Here’s the funny bit, and why many (including us) are firm believers in accelerated computing. The MareNostrum 3 system, which was no slouch in its day, weighed in at 1.1 petaflops peak and had 3,056 nodes. The 54 nodes in the Power9-V100 portion of the MareNostrum 4 hybrid cluster weigh in at 1.48 petaflops peak, according to BSC, which is a 35 percent increase in performance with a 98.2 percent contraction in node count.
Based on early benchmark results, the Power9-V100 portion of MareNostrum 4 has a rating of 1.01 petaflops on the Linpack parallel benchmark, or a computational efficiency of 69.2 percent. This part of the cluster was rated at 85.8 kilowatts, which works out to 11.77 gigaflops per watt. That’s about the same power efficiency as several DGX-1 systems listed on the Green 500 supercomputer list, which ranks machines by their energy efficiency not on their computational throughput.
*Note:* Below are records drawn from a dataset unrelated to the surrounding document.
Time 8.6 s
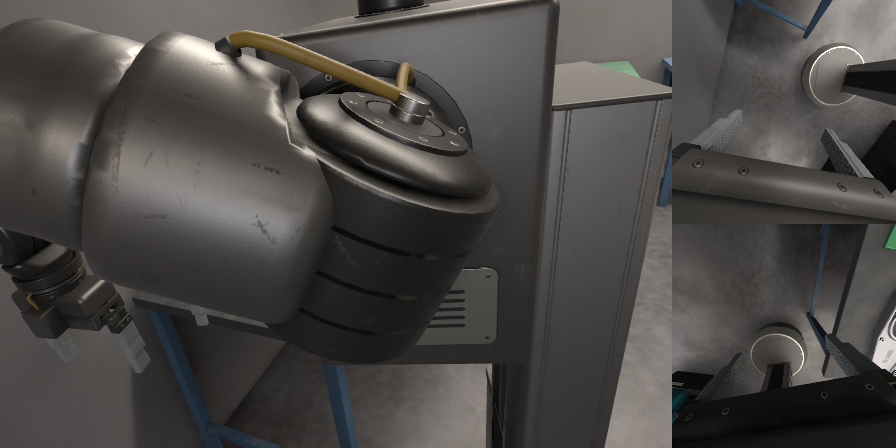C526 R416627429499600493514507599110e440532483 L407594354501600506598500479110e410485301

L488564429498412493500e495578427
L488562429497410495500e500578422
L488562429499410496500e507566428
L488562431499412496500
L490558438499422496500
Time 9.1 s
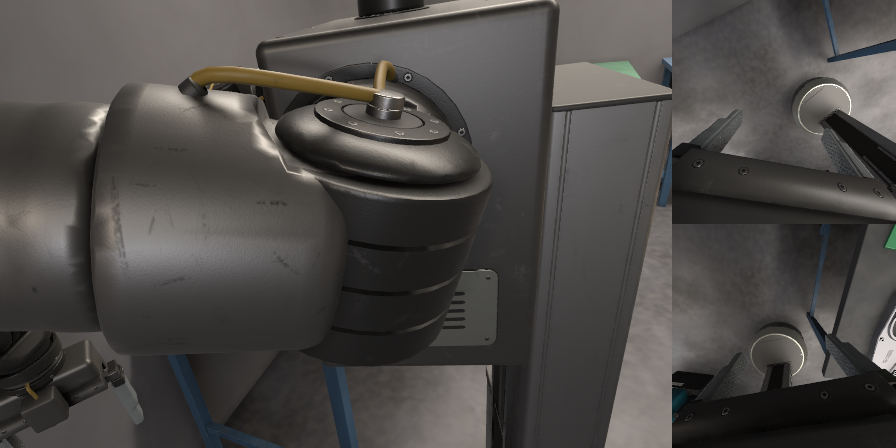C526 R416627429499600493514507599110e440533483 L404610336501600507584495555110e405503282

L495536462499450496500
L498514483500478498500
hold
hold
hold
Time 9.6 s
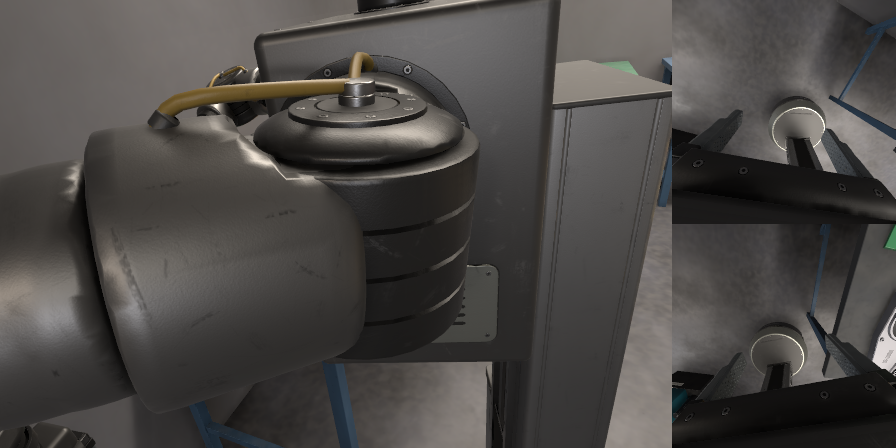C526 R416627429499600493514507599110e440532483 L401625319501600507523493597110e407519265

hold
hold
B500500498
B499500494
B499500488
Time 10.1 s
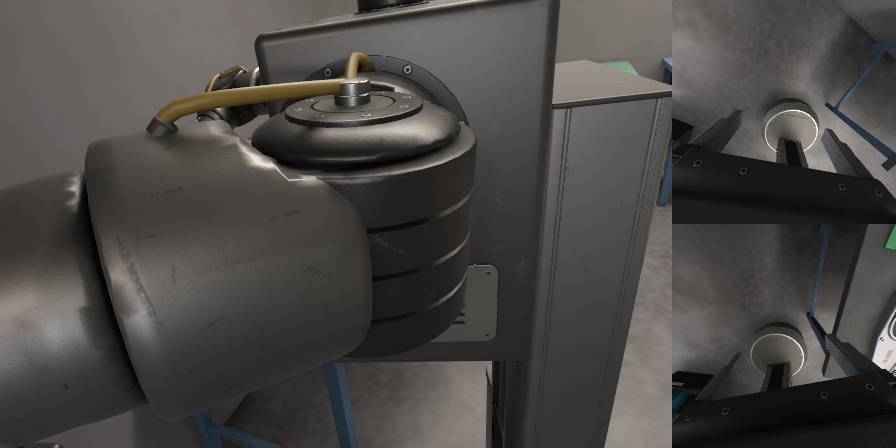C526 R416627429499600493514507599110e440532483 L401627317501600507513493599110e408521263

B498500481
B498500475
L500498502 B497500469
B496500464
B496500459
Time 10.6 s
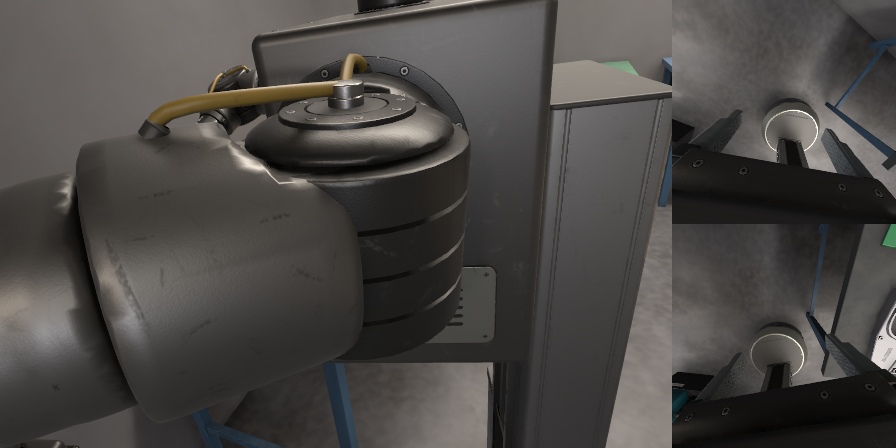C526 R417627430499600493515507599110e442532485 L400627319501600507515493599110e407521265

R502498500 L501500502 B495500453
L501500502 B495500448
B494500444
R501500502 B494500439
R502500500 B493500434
The most energy efficient machine tested so far is the Shoubu System B at RIKEN in Japan, which uses ZettaScaler floating point accelerators from PEZY Computing to achieve 17.01 gigaflops per watt.
On the much more strenuous High Performance Conjugate Gradients (HPCG) benchmark, the GPU-enhanced Power9 systems ran at a mere 27.5 kilowatts and delivered 28 teraflops of oomph, for a 0.59 gigaflops per watt and a 2.77 percent computational efficiency against the Linpack rating. This horrible level of performance is actually typical on the HPCG test, so don’t be alarmed. The old K supercomputer at RIKEN, which cost a cool $1.2 billion mind you, has a peak performance on Linpack of 10.51 petaflops, and delivered 0.603 petaflops on HPCG, or 5.3 percent of sustained performance.
The test drives the architecture, remember. And so do the economics. It is a lot cheaper to buy Power AC922 nodes than it was to buy K supercomputer nodes, even if you adjust for crazy pricing on GPUs and for inflation.
As part of the hedging against improvements in other future architectures, the MareNostrum 4 cluster was supposed to have a 500 teraflops slice of the pre-exascale “Aurora” system that was commissioned from Intel in partnership with supercomputer maker Cray and that was to be based on Intel’s now defunct “Knights Hill” Xeon Phi processors and its 100 Gb/sec Omni-Path interconnect. That original Aurora system was canceled and is now being re-architected with a different Intel processor and presumably at least a 400 Gb/sec Omni-Path interconnect (it is hard to imagine that the 200 Gb/sec of the second generation Omni-Path, which has yet to be announced, will be enough.) It is unclear if MareNostrum will get a slice of this Aurora A21 machine, due in 2021, but it seems likely. MareNostrum 4 will also include more than 500 teraflops of the “Post-K” Arm-based server computer nodes being built for RIKEN by Fujitsu. That will let BSC play around with three other architectures over the next few years in addition to the core Xeon SP cluster. Consider it a way to get aggressive pricing and good treatment from Intel and its partners.